Data Munging / Transformation

# Convert to network graphing ready objects. This is one set of edges (the data feeds)
# and one set of nodes (the data sources)

# The "links" are the "edges" (the lines connecting the different data sources).
# This part of the script, essentially, renames the columns in the data table to
# match the visNetwork() function's 'edges' argument requirements later in the script.
# Of course, you could just name things that way in the underlying Google Sheet,
# but underlying Google Sheets are rarely designed with that much friendliness.
links <- links_raw %>% 

  # Select the columns that are actually going to be used
  select(from = From,
         to = To)

# The "nodes" are the actual data sources (the circles)
nodes <- nodes_raw %>% 
  select(id = System,
         data_type = `Data Type`,
         owner = Owner)

####################
# We'll size the nodes based on the number of data flows to/from them.
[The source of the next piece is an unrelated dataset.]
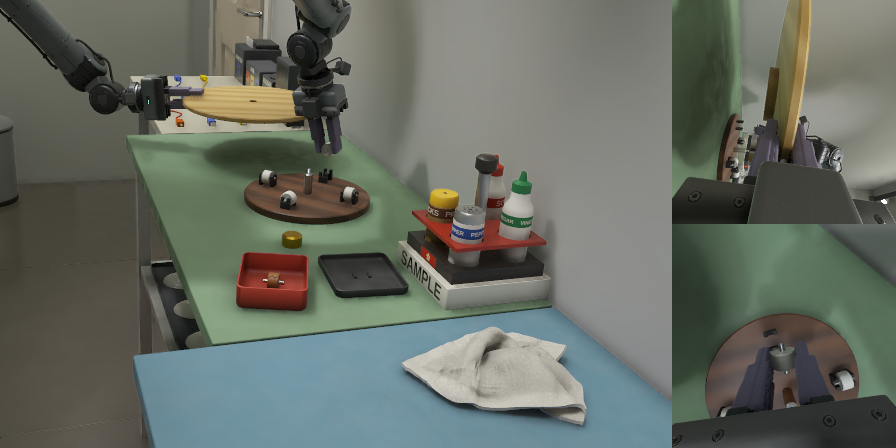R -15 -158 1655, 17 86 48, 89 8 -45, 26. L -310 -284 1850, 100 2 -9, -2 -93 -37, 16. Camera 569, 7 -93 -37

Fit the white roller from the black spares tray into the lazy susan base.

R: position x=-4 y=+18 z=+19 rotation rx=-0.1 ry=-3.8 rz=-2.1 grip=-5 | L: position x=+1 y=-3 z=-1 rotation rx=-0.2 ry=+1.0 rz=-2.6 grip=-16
The sizing
# could be anything (it could be something to do with the size of the actual system, 
# for instance), so this code can be tweaked accordingly.
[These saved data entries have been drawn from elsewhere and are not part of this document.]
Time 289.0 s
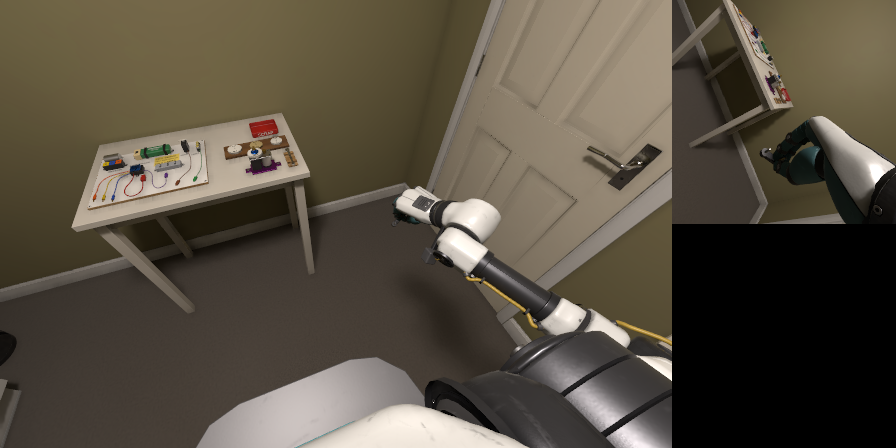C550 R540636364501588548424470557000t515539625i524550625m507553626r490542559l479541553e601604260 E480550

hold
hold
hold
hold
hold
# Get the total feeds going *to* each data source
nodes_to_links <- nodes %>%
  inner_join(links, by = c(id = "to")) %>% 
  group_by(id) %>% 
  summarise(total_links_to = n())

# Get the total feeds going *from* each data source
nodes_from_links <- nodes %>%
  inner_join(links, by = c(id = "from")) %>% 
  group_by(id) %>% 
  summarise(total_links_from = n())

# Combine those together -- adding *to* and *from*
nodes_link_counts <- nodes_to_links %>% 
  full_join(nodes_from_links) %>% 
  mutate(total_links_to = ifelse(is.na(total_links_to), 
                                 0, total_links_to)) %>%       # Replace NAs with 0s for future math
  mutate(total_links_from = ifelse(is.na(total_links_from), 
                                   0, total_links_from)) %>%   # Replace NAs with 0s for future math
  mutate(size = total_links_to + total_links_from) %>% 
  select(id, size)

# Join those back to the main nodes data
nodes <- nodes %>% 
  left_join(nodes_link_counts) %>% 
  filter(!is.na(size)) %>%             # Remove orphaned nodes
  mutate(size = 5 + size * 3)          # Scale the circle sizes (requires some fiddling)
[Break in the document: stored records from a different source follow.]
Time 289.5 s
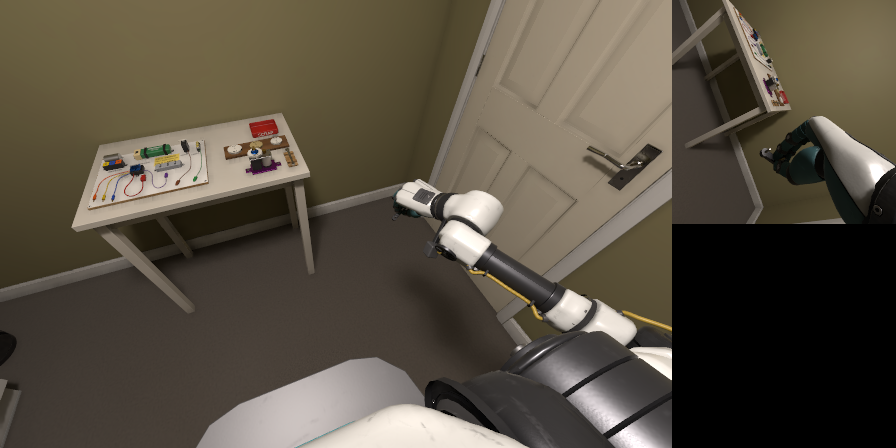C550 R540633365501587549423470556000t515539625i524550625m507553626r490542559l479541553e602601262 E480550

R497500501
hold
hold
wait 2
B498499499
# Remove unused data frames
rm(nodes_to_links, nodes_from_links, nodes_link_counts)

Visualization

# Add some more options
nodes$shape <- "dot"             # Just use circles
nodes$shadow <- FALSE            # Nodes will drop shadow
nodes$title <- nodes$id          # Node title
nodes$label <- nodes$id          # Node label
nodes$borderWidth <- 0.5         # Node border width
nodes$group <- nodes$data_type   # Use data type for the legend
nodes$color.border <- "gray80"

links$color <- "#BBBBBB"    # line color  
links$arrows <- "middle"    # arrows: 'from', 'to', or 'middle'
links$smooth <- TRUE        # should the edges be curved?
links$shadow <- FALSE       # edge shadow

# Generate the plot. The visGroups are a hack here. There's some risk that they won't
# wind up being quite right if a new category gets introduced.
viz_output <- visNetwork(nodes, links, width = "1024px", height = "768px") %>%
  visOptions(highlightNearest = TRUE,
             selectedBy = list(variable = "owner", main="Select System Owner")) %>% 
  
  visLayout(randomSeed = 5003, improvedLayout = TRUE) %>% 
  visLegend(position = "right")
  
# Output the visualization
viz_output